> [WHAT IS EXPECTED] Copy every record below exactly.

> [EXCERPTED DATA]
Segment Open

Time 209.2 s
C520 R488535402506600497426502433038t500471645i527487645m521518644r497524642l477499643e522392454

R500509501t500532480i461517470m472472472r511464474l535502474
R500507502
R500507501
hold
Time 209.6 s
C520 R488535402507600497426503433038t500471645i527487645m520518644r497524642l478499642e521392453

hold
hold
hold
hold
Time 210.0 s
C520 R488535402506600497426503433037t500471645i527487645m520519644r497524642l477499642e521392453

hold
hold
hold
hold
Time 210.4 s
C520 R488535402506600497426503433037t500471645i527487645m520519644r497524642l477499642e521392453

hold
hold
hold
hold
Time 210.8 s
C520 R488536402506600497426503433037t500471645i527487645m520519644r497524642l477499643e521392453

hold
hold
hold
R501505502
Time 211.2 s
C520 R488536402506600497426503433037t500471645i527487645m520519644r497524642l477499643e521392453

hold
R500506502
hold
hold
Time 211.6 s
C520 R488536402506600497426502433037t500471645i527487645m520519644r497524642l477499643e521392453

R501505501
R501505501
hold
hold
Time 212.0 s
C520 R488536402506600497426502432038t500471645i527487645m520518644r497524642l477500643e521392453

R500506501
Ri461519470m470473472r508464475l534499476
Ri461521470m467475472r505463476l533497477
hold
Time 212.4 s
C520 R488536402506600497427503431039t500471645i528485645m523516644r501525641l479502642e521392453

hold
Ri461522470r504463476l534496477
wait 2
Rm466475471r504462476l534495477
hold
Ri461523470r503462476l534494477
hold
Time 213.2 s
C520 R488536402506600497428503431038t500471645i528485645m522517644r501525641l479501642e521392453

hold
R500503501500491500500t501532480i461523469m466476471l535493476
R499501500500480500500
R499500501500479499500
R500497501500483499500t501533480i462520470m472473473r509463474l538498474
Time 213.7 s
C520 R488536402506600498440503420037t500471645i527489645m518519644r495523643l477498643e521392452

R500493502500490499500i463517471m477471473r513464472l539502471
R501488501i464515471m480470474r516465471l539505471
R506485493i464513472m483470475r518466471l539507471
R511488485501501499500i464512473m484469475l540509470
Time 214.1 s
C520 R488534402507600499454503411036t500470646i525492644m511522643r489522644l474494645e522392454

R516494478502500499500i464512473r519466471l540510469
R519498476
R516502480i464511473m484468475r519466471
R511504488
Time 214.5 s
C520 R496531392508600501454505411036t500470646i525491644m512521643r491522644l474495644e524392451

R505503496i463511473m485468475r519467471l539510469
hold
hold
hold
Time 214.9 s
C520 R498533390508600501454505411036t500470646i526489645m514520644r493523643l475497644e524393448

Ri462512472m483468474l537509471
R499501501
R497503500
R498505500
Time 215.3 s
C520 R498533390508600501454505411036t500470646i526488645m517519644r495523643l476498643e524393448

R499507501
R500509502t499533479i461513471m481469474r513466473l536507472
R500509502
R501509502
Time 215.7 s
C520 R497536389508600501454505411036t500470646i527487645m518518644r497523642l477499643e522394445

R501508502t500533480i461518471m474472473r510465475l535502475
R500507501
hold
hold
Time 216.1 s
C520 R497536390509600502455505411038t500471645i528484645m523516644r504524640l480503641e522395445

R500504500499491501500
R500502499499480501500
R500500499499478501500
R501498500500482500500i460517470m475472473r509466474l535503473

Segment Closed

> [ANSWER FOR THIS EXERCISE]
Time 209.2 s
C520 R488535402506600497426502433038t500471645i527487645m521518644r497524642l477499643e522392454

R500509501t500532480i461517470m472472472r511464474l535502474
R500507502
R500507501
hold
Time 209.6 s
C520 R488535402507600497426503433038t500471645i527487645m520518644r497524642l478499642e521392453

hold
hold
hold
hold
Time 210.0 s
C520 R488535402506600497426503433037t500471645i527487645m520519644r497524642l477499642e521392453

hold
hold
hold
hold
Time 210.4 s
C520 R488535402506600497426503433037t500471645i527487645m520519644r497524642l477499642e521392453

hold
hold
hold
hold
Time 210.8 s
C520 R488536402506600497426503433037t500471645i527487645m520519644r497524642l477499643e521392453

hold
hold
hold
R501505502
Time 211.2 s
C520 R488536402506600497426503433037t500471645i527487645m520519644r497524642l477499643e521392453

hold
R500506502
hold
hold
Time 211.6 s
C520 R488536402506600497426502433037t500471645i527487645m520519644r497524642l477499643e521392453

R501505501
R501505501
hold
hold
Time 212.0 s
C520 R488536402506600497426502432038t500471645i527487645m520518644r497524642l477500643e521392453

R500506501
Ri461519470m470473472r508464475l534499476
Ri461521470m467475472r505463476l533497477
hold
Time 212.4 s
C520 R488536402506600497427503431039t500471645i528485645m523516644r501525641l479502642e521392453

hold
Ri461522470r504463476l534496477
wait 2
Rm466475471r504462476l534495477
hold
Ri461523470r503462476l534494477
hold
Time 213.2 s
C520 R488536402506600497428503431038t500471645i528485645m522517644r501525641l479501642e521392453

hold
R500503501500491500500t501532480i461523469m466476471l535493476
R499501500500480500500
R499500501500479499500
R500497501500483499500t501533480i462520470m472473473r509463474l538498474
Time 213.7 s
C520 R488536402506600498440503420037t500471645i527489645m518519644r495523643l477498643e521392452

R500493502500490499500i463517471m477471473r513464472l539502471
R501488501i464515471m480470474r516465471l539505471
R506485493i464513472m483470475r518466471l539507471
R511488485501501499500i464512473m484469475l540509470
Time 214.1 s
C520 R488534402507600499454503411036t500470646i525492644m511522643r489522644l474494645e522392454

R516494478502500499500i464512473r519466471l540510469
R519498476
R516502480i464511473m484468475r519466471
R511504488
Time 214.5 s
C520 R496531392508600501454505411036t500470646i525491644m512521643r491522644l474495644e524392451

R505503496i463511473m485468475r519467471l539510469
hold
hold
hold
Time 214.9 s
C520 R498533390508600501454505411036t500470646i526489645m514520644r493523643l475497644e524393448

Ri462512472m483468474l537509471
R499501501
R497503500
R498505500
Time 215.3 s
C520 R498533390508600501454505411036t500470646i526488645m517519644r495523643l476498643e524393448

R499507501
R500509502t499533479i461513471m481469474r513466473l536507472
R500509502
R501509502
Time 215.7 s
C520 R497536389508600501454505411036t500470646i527487645m518518644r497523642l477499643e522394445

R501508502t500533480i461518471m474472473r510465475l535502475
R500507501
hold
hold
Time 216.1 s
C520 R497536390509600502455505411038t500471645i528484645m523516644r504524640l480503641e522395445

R500504500499491501500
R500502499499480501500
R500500499499478501500
R501498500500482500500i460517470m475472473r509466474l535503473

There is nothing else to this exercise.